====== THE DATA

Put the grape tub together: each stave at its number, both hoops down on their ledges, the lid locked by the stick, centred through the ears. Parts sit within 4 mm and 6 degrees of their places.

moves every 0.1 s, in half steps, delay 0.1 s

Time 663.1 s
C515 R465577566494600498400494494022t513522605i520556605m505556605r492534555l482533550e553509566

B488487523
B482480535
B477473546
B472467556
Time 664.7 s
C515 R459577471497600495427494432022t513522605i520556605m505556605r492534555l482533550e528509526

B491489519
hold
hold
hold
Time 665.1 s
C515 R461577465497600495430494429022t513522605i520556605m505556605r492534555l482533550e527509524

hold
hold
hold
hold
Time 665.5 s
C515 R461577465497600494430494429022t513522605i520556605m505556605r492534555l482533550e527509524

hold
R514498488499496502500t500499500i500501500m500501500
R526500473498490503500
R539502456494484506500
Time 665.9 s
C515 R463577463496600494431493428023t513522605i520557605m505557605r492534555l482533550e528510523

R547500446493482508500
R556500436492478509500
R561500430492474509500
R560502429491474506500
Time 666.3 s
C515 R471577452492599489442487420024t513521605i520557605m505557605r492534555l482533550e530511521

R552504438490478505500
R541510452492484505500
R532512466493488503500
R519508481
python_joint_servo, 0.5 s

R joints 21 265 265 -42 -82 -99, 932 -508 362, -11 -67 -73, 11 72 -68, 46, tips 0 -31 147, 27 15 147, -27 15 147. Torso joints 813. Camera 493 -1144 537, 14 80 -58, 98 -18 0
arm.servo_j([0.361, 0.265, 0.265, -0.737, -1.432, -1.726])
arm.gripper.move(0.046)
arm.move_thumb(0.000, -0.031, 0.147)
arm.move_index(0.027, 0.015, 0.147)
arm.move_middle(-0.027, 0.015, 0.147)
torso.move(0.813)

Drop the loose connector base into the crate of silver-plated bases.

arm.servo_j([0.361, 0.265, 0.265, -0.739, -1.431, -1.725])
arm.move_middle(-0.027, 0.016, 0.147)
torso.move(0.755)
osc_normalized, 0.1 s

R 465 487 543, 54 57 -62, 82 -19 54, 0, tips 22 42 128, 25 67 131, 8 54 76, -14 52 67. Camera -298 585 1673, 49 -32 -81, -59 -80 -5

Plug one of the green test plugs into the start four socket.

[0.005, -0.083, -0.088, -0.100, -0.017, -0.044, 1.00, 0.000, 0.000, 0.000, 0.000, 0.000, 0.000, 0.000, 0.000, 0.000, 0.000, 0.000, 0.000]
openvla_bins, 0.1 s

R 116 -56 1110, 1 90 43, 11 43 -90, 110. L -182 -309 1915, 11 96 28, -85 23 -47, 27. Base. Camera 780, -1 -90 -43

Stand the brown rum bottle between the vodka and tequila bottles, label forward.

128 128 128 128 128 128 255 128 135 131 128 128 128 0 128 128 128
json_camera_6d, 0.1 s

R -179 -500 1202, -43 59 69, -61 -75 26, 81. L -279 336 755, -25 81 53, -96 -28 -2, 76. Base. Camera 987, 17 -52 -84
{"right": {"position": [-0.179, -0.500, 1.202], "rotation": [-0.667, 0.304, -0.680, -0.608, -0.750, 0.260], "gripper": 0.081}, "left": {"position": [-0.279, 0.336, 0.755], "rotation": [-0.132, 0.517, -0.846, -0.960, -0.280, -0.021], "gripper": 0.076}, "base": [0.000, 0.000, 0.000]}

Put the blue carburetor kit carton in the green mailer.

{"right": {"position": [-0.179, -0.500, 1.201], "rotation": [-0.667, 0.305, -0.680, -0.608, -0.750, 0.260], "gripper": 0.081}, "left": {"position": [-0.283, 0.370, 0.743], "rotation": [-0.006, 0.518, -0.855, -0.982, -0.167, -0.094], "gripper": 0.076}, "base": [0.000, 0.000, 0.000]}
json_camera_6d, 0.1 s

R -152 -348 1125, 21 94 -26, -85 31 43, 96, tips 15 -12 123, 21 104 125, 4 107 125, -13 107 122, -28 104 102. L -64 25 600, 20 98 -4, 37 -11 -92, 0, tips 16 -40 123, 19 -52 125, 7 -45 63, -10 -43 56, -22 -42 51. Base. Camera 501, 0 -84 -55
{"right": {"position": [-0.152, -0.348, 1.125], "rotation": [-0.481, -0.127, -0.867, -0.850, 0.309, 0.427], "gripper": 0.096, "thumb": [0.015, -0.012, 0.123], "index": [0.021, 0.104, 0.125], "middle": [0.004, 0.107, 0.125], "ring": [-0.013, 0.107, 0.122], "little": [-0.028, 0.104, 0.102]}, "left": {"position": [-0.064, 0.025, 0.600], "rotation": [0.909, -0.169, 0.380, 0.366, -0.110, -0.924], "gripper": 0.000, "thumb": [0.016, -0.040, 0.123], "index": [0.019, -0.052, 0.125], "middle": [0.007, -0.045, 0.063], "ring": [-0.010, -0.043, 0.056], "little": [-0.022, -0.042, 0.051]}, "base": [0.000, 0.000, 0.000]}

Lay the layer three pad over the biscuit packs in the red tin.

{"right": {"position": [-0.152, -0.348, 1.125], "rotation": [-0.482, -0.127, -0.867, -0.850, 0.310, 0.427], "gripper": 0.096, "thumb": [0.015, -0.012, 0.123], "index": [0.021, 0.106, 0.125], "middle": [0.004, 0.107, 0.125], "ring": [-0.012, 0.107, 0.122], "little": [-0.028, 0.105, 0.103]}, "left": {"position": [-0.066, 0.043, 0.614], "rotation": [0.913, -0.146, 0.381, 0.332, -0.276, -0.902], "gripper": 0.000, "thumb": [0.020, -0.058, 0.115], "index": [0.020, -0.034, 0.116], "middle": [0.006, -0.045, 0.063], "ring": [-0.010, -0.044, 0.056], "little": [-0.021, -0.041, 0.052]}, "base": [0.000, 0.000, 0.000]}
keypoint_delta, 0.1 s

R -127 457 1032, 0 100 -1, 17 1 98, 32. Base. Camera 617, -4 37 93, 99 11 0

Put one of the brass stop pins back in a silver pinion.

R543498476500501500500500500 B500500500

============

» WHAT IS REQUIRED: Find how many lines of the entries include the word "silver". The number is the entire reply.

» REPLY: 2